The given integral in the image is:

$\int_0^{\ln(2)} \frac{\ln(1 + e^x)}{e^x} \, dx$

Let me proceed by solving this step by step.

Step 1: Substitution

We can simplify the integrand by substituting $e^x$. Let: $u = e^x \implies du = e^x dx$ When $x = 0$, $u = 1$. When $x = \ln(2)$, $u = 2$.

Now the integral becomes: $\int_1^2 \frac{\ln(1 + u)}{u} \, du$

Step 2: Recognizing the integral

This is a standard integral form: $\int \frac{\ln(1+u)}{u} \, du$

It is known that: $\int \frac{\ln(1+u)}{u} \, du = \frac{1}{2} \ln^2(1 + u)$

Step 3: Applying limits

Now apply the limits from $u = 1$ to $u = 2$: [ \frac{1}{2} \left[ \ln^2(1 + 2) - \ln^2(1 + 1) \right] = \frac{1}{2} \left[ \ln^2(3) - \ln^2(2) \right] ]

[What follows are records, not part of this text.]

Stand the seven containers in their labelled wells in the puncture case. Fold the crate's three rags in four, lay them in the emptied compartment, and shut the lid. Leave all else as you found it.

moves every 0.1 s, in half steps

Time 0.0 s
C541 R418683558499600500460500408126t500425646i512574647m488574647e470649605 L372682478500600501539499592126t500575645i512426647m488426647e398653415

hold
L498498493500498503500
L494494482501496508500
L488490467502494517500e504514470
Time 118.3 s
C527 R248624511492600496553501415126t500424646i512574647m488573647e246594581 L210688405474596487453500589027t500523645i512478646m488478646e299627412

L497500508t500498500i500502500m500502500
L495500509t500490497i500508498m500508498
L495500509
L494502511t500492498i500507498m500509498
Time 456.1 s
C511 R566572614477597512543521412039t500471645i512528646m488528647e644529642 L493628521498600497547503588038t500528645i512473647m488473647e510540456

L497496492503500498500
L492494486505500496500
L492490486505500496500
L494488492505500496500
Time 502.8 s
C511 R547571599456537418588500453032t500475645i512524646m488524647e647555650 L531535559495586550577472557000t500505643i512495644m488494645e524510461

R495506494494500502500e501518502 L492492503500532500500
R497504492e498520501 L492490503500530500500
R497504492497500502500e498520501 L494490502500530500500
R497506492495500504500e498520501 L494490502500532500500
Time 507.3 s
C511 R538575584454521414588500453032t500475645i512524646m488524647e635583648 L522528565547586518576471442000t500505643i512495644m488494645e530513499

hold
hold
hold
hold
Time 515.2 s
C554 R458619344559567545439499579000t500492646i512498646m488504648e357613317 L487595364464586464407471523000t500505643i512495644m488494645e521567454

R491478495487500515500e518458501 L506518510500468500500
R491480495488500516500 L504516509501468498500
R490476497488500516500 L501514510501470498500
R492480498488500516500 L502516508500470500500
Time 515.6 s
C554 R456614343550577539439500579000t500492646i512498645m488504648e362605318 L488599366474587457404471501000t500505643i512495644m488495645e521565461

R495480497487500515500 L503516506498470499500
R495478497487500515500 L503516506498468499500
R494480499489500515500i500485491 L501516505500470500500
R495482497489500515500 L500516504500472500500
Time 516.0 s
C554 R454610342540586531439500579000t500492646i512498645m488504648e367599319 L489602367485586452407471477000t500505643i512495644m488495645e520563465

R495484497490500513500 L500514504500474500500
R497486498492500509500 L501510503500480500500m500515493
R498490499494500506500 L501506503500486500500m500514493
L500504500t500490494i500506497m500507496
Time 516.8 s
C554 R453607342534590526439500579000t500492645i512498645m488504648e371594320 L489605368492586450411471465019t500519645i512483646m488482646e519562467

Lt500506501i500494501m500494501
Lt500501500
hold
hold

Thus, the value of the integral is: $\frac{1}{2} \left( \ln^2(3) - \ln^2(2) \right)$

This is the final answer.

Final Result:

$\int_0^{\ln(2)} \frac{\ln(1 + e^x)}{e^x} \, dx = \frac{1}{2} \left( \ln^2(3) - \ln^2(2) \right)$

Would you like any further details or clarifications?

Here are 5 related questions you might want to explore:

1. How can you solve integrals involving logarithmic and exponential functions?
2. What is the significance of substitution in solving integrals?
3. How would you handle integrals with more complex limits of integration?
4. Can you generalize this type of integral for different limits?
5. How would you approach solving this integral using numerical methods?

Tip: When faced with integrals involving logarithmic functions, always look for opportunities to use substitution to simplify the terms.